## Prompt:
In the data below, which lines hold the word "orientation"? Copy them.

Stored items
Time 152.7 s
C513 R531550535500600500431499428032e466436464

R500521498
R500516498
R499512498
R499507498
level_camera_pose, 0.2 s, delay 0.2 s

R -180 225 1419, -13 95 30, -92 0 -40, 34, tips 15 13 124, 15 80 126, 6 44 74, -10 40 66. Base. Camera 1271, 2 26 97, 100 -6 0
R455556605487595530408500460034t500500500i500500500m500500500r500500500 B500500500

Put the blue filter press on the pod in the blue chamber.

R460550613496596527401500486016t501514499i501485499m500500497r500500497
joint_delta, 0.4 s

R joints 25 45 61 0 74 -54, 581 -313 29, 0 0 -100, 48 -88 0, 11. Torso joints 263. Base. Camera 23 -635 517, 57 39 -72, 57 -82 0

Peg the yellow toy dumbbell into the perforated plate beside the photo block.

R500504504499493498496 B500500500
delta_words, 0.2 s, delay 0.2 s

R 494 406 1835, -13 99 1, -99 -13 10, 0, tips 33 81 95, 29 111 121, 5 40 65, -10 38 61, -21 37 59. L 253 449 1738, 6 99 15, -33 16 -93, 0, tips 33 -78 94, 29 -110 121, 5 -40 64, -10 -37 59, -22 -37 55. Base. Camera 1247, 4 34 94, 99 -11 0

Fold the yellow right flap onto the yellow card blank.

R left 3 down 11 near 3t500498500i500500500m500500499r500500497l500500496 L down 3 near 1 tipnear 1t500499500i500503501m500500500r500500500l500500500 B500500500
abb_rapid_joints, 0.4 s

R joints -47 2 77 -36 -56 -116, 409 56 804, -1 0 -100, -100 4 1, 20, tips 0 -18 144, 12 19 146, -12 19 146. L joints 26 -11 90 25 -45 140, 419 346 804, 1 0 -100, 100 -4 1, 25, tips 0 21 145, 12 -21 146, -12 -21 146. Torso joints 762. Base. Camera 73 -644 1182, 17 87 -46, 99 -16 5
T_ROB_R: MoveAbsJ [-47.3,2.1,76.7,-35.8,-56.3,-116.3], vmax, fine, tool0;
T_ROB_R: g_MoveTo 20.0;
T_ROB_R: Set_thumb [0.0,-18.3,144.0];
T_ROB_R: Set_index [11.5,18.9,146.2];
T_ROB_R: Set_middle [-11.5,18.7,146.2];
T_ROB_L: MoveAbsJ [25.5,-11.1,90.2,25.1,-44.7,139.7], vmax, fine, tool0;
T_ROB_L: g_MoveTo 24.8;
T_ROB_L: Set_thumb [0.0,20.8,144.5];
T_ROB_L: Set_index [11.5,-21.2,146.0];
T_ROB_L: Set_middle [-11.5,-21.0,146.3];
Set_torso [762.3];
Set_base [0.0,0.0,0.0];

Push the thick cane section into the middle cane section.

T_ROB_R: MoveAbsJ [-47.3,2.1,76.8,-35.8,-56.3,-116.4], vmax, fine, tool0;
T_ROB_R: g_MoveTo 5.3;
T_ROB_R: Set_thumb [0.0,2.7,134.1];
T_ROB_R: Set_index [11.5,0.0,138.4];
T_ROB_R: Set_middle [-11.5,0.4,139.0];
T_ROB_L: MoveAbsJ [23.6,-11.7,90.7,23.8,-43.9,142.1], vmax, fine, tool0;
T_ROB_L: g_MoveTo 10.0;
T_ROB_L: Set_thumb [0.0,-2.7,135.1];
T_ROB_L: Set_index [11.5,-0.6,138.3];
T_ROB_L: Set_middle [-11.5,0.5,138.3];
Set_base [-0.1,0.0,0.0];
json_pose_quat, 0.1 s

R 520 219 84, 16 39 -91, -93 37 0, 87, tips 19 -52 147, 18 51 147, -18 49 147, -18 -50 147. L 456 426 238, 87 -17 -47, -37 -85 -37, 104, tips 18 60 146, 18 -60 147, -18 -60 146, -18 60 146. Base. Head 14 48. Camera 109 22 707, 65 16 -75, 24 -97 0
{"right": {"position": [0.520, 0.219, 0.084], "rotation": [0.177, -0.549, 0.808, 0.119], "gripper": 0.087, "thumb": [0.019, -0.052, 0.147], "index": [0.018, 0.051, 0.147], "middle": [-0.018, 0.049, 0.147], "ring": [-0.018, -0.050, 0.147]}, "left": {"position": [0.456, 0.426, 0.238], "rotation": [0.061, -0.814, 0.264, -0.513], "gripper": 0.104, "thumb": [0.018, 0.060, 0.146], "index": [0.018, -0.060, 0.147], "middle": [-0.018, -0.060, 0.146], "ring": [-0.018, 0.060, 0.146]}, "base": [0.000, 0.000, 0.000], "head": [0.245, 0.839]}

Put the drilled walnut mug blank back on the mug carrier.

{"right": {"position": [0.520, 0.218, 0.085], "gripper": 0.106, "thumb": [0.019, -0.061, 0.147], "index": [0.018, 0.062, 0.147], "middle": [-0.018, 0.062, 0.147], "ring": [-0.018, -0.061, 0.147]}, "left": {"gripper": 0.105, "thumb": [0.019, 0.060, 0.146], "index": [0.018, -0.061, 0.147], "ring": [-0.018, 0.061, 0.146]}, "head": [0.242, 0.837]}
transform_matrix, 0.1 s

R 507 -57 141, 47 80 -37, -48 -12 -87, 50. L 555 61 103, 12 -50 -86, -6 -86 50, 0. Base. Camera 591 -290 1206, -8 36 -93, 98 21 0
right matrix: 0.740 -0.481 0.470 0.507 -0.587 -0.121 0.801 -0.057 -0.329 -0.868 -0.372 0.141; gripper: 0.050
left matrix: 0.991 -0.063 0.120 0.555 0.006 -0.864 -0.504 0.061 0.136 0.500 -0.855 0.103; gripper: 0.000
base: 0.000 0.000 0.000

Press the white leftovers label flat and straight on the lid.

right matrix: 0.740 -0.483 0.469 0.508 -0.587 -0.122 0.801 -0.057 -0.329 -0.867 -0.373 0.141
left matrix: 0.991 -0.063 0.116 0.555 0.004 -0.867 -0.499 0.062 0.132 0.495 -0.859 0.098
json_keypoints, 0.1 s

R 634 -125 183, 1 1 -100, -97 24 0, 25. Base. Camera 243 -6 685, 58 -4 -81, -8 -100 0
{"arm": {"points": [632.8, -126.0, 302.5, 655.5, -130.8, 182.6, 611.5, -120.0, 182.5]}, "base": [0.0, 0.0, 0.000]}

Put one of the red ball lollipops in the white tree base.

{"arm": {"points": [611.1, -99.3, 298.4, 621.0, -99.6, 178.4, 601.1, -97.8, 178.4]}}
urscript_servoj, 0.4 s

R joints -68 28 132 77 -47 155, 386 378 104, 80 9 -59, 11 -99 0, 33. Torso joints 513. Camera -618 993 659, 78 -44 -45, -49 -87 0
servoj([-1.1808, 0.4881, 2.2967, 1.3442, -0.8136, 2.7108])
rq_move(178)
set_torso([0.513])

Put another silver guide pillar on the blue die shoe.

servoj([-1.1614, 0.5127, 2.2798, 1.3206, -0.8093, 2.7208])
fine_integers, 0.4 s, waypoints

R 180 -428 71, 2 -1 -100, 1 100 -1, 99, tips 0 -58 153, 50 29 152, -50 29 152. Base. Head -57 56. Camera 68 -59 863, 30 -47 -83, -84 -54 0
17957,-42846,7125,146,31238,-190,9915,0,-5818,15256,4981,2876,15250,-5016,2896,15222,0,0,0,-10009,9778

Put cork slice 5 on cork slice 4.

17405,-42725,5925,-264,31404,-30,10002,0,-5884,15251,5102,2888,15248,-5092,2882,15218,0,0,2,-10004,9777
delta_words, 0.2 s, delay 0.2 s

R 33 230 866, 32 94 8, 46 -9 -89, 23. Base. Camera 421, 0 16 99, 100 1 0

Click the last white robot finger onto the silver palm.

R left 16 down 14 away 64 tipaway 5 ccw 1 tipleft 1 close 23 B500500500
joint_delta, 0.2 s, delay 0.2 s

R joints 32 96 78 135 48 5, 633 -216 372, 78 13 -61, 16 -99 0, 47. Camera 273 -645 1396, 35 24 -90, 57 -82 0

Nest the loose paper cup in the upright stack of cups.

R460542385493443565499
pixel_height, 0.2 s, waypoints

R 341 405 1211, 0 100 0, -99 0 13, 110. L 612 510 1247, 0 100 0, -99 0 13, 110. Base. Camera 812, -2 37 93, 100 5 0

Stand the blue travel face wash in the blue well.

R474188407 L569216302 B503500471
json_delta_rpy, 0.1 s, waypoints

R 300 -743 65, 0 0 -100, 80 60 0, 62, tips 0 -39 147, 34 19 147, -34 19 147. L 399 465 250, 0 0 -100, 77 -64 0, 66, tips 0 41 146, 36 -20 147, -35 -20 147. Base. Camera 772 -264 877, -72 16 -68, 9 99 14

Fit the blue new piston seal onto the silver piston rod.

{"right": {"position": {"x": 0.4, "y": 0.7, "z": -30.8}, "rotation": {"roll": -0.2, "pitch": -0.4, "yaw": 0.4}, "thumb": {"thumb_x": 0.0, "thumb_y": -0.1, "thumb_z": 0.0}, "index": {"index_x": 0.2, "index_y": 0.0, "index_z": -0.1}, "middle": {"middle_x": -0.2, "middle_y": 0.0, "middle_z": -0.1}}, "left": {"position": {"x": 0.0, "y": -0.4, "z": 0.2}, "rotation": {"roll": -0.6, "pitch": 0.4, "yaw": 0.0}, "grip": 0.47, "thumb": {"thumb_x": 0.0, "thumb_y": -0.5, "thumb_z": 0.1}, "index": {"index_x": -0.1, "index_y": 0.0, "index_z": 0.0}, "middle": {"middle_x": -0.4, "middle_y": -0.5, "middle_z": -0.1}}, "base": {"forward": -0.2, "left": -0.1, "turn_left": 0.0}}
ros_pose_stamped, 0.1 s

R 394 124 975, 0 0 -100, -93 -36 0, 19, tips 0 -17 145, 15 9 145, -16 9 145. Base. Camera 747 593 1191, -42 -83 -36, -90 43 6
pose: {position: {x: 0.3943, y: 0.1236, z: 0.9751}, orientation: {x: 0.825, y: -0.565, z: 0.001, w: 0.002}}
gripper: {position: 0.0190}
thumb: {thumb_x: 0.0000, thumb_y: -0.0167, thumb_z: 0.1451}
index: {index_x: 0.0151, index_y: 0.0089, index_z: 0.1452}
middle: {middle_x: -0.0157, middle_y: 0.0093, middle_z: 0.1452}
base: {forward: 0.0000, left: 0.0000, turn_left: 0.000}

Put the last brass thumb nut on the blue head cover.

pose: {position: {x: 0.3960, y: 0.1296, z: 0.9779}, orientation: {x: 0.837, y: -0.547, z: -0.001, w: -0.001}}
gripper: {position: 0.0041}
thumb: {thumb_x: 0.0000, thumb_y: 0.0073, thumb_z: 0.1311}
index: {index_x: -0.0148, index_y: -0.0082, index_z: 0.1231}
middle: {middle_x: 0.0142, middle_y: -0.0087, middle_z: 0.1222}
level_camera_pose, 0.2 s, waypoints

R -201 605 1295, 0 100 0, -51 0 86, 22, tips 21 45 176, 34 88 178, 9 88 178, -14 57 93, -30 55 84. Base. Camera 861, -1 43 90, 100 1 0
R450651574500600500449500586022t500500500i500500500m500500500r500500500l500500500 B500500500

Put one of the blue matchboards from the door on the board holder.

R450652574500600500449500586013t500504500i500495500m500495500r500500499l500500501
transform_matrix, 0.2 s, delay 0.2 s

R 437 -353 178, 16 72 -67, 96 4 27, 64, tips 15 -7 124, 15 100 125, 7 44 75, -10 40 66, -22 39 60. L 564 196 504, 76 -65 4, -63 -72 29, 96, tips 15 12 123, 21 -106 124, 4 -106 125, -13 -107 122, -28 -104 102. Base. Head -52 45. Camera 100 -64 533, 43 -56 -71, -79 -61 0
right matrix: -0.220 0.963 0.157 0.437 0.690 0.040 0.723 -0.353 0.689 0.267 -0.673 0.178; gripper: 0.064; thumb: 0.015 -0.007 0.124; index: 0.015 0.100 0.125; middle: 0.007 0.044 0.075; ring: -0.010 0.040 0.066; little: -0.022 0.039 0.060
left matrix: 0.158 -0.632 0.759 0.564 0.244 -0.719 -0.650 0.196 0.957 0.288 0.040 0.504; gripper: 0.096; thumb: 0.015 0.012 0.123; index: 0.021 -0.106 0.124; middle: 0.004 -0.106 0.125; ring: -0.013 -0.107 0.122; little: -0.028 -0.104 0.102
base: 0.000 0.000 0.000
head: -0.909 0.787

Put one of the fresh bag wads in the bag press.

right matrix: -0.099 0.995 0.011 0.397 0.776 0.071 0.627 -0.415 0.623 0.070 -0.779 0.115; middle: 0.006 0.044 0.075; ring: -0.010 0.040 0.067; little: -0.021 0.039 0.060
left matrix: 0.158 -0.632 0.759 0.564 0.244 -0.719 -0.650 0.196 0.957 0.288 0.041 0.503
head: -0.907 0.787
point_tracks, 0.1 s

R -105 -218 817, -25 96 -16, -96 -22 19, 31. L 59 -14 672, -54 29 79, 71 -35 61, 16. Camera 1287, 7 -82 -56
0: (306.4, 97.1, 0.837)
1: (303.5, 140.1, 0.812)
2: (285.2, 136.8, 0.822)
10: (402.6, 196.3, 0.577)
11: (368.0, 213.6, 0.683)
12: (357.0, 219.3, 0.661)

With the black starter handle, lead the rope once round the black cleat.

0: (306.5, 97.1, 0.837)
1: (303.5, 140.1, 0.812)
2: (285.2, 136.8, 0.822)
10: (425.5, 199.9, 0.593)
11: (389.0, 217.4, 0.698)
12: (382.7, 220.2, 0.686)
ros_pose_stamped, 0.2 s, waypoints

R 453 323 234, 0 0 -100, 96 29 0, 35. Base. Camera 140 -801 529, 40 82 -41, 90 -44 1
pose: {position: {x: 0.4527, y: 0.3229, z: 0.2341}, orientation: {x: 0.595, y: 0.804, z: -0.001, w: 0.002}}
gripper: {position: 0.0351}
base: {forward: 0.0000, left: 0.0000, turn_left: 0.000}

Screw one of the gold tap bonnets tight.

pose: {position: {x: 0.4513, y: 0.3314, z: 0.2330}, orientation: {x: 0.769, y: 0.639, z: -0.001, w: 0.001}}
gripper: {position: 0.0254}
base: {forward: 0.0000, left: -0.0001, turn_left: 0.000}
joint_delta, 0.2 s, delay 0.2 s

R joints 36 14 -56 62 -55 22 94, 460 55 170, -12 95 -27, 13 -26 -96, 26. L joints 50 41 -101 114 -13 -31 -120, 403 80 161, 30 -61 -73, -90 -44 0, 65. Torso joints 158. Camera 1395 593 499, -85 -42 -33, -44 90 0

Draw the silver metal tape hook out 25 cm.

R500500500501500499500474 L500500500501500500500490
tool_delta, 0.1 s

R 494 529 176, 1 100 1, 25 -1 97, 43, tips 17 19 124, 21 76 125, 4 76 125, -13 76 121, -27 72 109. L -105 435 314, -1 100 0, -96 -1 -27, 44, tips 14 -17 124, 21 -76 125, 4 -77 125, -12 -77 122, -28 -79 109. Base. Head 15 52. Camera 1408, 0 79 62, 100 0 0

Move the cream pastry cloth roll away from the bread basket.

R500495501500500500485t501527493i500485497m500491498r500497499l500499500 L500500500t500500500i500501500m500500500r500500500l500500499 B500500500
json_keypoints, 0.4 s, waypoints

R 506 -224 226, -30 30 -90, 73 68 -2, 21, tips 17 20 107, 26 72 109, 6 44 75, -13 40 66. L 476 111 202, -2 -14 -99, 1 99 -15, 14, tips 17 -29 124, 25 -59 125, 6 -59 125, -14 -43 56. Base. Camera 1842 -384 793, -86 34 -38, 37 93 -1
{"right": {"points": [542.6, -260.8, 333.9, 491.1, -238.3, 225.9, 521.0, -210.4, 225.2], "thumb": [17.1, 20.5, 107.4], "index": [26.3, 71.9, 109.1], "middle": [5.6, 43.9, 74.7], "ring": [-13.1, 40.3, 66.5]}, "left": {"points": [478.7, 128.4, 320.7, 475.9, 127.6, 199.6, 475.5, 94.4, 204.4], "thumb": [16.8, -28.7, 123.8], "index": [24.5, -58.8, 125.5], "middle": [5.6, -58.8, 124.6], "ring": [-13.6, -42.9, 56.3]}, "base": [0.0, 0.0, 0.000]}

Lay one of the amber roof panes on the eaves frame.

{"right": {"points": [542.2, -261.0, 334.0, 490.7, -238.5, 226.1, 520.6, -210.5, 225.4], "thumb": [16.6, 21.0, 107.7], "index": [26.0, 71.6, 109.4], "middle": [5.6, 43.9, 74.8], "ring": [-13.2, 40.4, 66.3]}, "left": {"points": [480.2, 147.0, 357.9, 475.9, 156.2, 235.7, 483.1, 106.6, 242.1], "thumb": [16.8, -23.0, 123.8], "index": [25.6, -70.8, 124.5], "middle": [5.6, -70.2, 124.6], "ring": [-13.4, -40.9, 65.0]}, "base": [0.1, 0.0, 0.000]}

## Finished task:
pose: {position: {x: 0.3943, y: 0.1236, z: 0.9751}, orientation: {x: 0.825, y: -0.565, z: 0.001, w: 0.002}}
pose: {position: {x: 0.3960, y: 0.1296, z: 0.9779}, orientation: {x: 0.837, y: -0.547, z: -0.001, w: -0.001}}
pose: {position: {x: 0.4527, y: 0.3229, z: 0.2341}, orientation: {x: 0.595, y: 0.804, z: -0.001, w: 0.002}}
pose: {position: {x: 0.4513, y: 0.3314, z: 0.2330}, orientation: {x: 0.769, y: 0.639, z: -0.001, w: 0.001}}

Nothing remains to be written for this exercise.